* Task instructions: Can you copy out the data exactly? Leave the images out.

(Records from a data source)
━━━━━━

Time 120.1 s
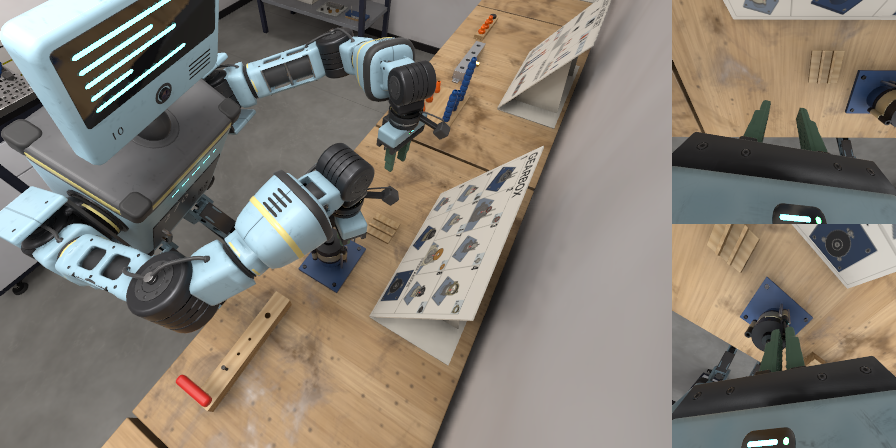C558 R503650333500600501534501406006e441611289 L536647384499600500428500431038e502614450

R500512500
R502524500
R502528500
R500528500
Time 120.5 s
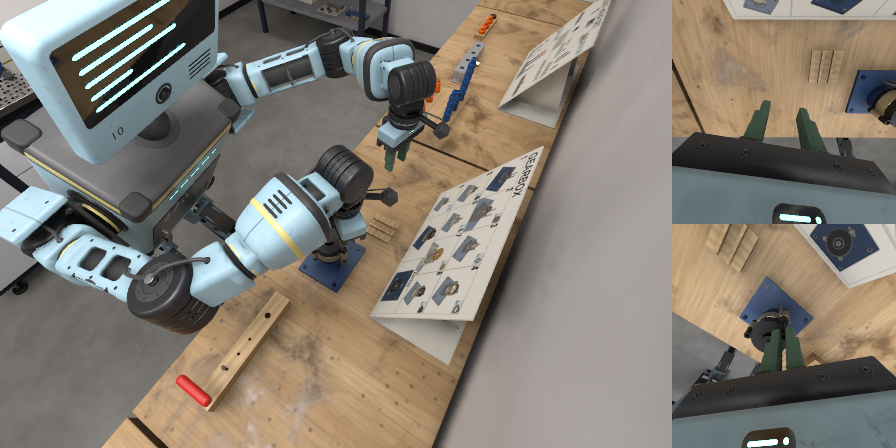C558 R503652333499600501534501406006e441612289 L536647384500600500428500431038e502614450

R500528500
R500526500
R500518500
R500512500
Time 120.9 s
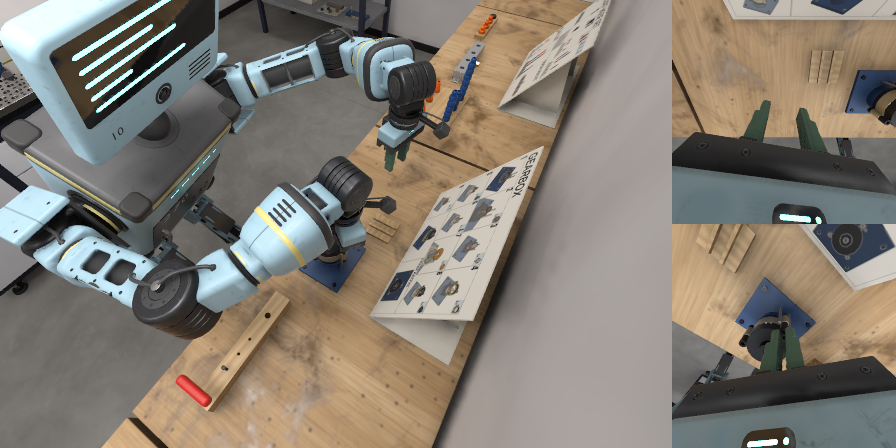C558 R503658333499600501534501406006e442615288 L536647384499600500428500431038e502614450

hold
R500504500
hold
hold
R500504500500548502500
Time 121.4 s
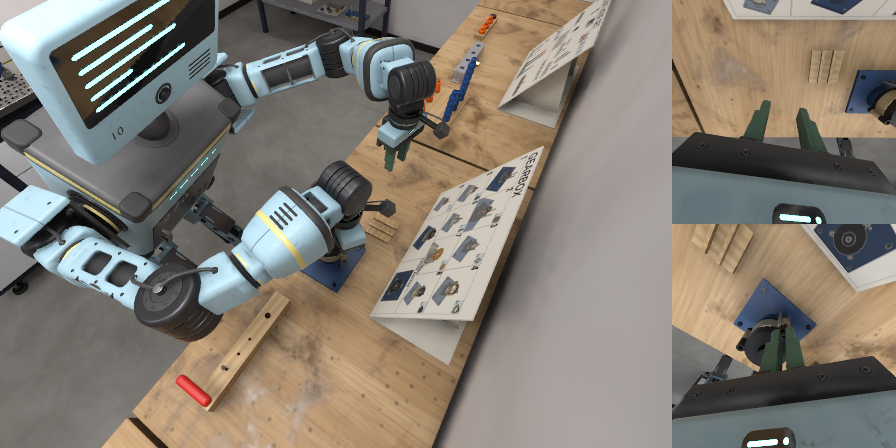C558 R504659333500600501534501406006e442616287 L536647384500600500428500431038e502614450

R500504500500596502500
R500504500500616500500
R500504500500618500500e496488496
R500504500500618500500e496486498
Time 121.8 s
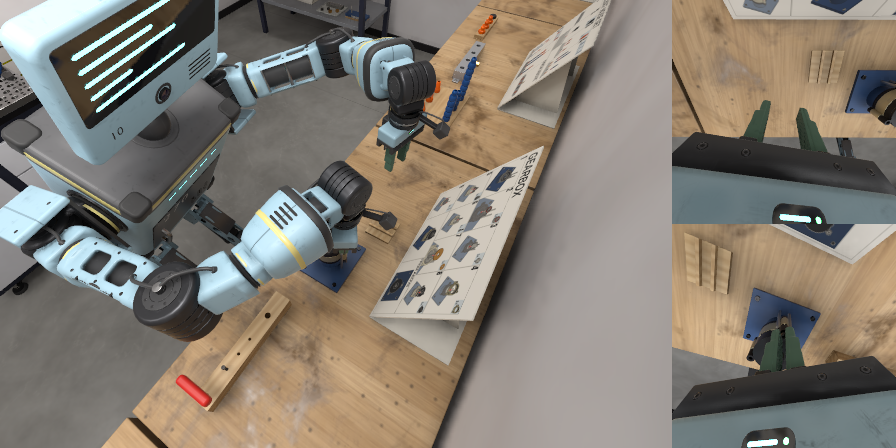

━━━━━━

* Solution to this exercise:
Time 120.1 s
C558 R503650333500600501534501406006e441611289 L536647384499600500428500431038e502614450

R500512500
R502524500
R502528500
R500528500
Time 120.5 s
C558 R503652333499600501534501406006e441612289 L536647384500600500428500431038e502614450

R500528500
R500526500
R500518500
R500512500
Time 120.9 s
C558 R503658333499600501534501406006e442615288 L536647384499600500428500431038e502614450

hold
R500504500
hold
hold
R500504500500548502500
Time 121.4 s
C558 R504659333500600501534501406006e442616287 L536647384500600500428500431038e502614450

R500504500500596502500
R500504500500616500500
R500504500500618500500e496488496
R500504500500618500500e496486498
Time 121.8 s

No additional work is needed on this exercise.